Furthermore, in order to increase throughput, higher wire speeds
are required, which will require lower viscosity lubricating
fluids. Consequently, there is a need for lower viscosity
lubricating fluids.
[0009] In order to capture the silicon lost from the kerf, and to
be able to recycle the silicon into semiconductor grade silicon
boules, the following must be addressed. First, there must be an
efficient means for collecting the silicon lost from the kerf. Most
of the silicon ends up in the lubricating fluid in the form of
particulates which must be filtered out. This can only easily be
achieved when using lubricating fluids which do not contain
abrasive particles such as silicon carbide. Second, the lubricating
fluids must be free from metal contaminants which can render the
silicon unusable for making semiconductor grade silicon boules. The
use of metal cutting wires results in metal contaminants getting
into the lubricating fluid and onto the silicon particulates lost
from the kerf. Consequently, there is a need for
cutting/lubricating fluids from which silicon particulates can
efficiently be separated and there is a need for cutting wires that
do not contaminate the silicon lost from the kerf.
[0010] Therefore, there remains a need for tools and methods that
can meet the wafer cutting requirements of the semiconductor and
photovoltaic industries while allowing for cost reduction and
increased efficiency.
SUMMARY OF THE INVENTION
[0011] The concepts and methods of the invention allow the cost and
complexity of cutting hard materials to be reduced by providing a
wire saw with a wire having better mechanical properties than for
metal wires. Furthermore, the invention provides a cutting tool and
method which do not produce metal contamination in the cutting
lubricant/slurry. This reduces the cost and complexity of recycling
silicon kerf loss from the cutting lubricant after slicing silicon
ingots. This can reduce the cost for broad market applicability as
well as providing yield improvements. According to aspects of the
invention, these and other advantages are achieved with the use of
carbon nanofiber and carbon nanotube fiber wires, instead of the
metal wires used in the prior art.
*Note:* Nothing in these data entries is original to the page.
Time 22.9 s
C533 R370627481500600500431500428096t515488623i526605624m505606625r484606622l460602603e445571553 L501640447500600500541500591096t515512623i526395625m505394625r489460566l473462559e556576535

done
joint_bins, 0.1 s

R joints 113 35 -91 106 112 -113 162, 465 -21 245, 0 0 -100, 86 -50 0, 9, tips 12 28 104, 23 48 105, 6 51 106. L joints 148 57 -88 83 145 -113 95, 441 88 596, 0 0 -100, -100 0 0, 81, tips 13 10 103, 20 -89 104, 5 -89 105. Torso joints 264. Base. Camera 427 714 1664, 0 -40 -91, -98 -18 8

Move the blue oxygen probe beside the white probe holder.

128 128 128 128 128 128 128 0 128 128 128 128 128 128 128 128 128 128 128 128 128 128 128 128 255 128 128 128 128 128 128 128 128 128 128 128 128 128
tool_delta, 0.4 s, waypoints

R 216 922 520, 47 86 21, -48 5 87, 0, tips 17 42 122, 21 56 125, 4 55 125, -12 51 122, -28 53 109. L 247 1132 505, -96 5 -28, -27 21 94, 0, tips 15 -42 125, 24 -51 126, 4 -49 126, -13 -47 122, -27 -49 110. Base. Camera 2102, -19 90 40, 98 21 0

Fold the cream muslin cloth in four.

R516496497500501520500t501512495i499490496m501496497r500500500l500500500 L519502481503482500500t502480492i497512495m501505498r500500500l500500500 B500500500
As such, this invention
contemplates a wire saw for cutting hard materials, the wire saw
including a carbon nanotube fiber wire spun from carbon nanotube
filaments. The carbon nanotube fiber wire may be made from a
plurality of fibers, each fiber being spun from carbon nanotubes,
the fibers being twisted together to form the wire. Furthermore,
the wire may also have diamond particles, silicon carbide particles
and/or extra carbon nanotubes incorporated into the wire to enhance
the abrasive properties of the wire. The diamond particles, silicon
carbide particles and/or carbon nanotubes may be incorporated
during the process of twisting together the fibers to form a
wire.
[0012] According to further aspects of the invention, a method is
provided for slicing a silicon boule including the following steps:
linearly translating a carbon nanotube fiber wire between two
rotating drums while maintaining the wire under tension; using a
fixture, moving the silicon boule onto the moving tensioned wire,
whereby the wire cuts into the silicon; delivering lubricating
fluid to the surface of the silicon where contact is made with the
wire; and collecting the lubricating fluid after it leaves the
surface of the silicon. The collected lubricating fluid is then
available for recycling, which may include recovering silicon from
the fluid. Furthermore, the recycling may include recovering carbon
nanotubes from the lubricating fluid.
BRIEF DESCRIPTION OF THE DRAWINGS
[0013] These and other aspects and features of the present
invention will become apparent to those ordinarily skilled in the
art upon review of the following description of specific
embodiments of the invention in conjunction with the accompanying
figures, wherein:
[0014] FIG. 1 is a schematic of a prior art wafer wire saw with a
single wire fed between two spools;
[0015] FIG. 2 is a schematic of a prior art wafer wire saw with
closed wire loops;
[0016] FIG. 3 is a schematic of a prior art wafer wire saw with
reciprocating motion between the hard material and the wire;
[0017] FIG. 4 is a schematic representation of a cross-section
through a silicon boule being cut on a wafer wire saw;
[0018] FIG. 5 illustrates a plied carbon nanotube fiber wire of the
invention;
[0019] FIG. 6 illustrates a schematic cross-section of a carbon
nanotube fiber wire with incorporated diamond grit, according to
the invention;
[0020] FIG. 7 illustrates a schematic cross-section of a carbon
nanotube fiber wire with incorporated carbon nanotubes, according
to the invention;
[0021] FIG. 8 is a schematic of a wafer wire saw of the
invention.
DETAILED DESCRIPTION OF THE PREFERRED EMBODIMENTS
[0022] The present invention will now be described in detail with
reference to the drawings, which are provided as illustrative
examples of the invention so as to enable those skilled in the art
to practice the invention. Notably, the figures and examples below
are not meant to limit the scope of the present invention to a
single embodiment, but other embodiments are possible by way of
interchange of some or all of the described or illustrated
elements. Moreover, where certain elements of the present invention
can be partially or fully implemented using known components, only
those portions of such known components that are necessary for an
understanding of the present invention will be described, and
detailed descriptions of other portions of such known components
will be omitted so as not to obscure the invention. In the present
specification, an embodiment showing a singular component should
not be considered limiting; rather, the invention is intended to
encompass other embodiments including a plurality of the same
component, and vice-versa, unless explicitly stated otherwise
herein. Moreover, applicants do not intend for any term in the
specification or claims to be ascribed an uncommon or special
meaning unless explicitly set forth as such. Further, the present
invention encompasses present and future known equivalents to the
known components referred to herein by way of illustration.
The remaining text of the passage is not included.